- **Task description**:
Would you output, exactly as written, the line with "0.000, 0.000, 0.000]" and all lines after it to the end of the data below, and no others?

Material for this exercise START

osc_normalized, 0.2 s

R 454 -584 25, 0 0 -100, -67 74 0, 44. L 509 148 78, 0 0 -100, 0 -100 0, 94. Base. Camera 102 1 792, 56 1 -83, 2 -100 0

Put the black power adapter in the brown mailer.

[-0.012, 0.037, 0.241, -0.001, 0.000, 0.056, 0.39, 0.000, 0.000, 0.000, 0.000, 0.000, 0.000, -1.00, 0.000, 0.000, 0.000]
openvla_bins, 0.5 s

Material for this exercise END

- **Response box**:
[-0.012, 0.037, 0.241, -0.001, 0.000, 0.056, 0.39, 0.000, 0.000, 0.000, 0.000, 0.000, 0.000, -1.00, 0.000, 0.000, 0.000]
openvla_bins, 0.5 s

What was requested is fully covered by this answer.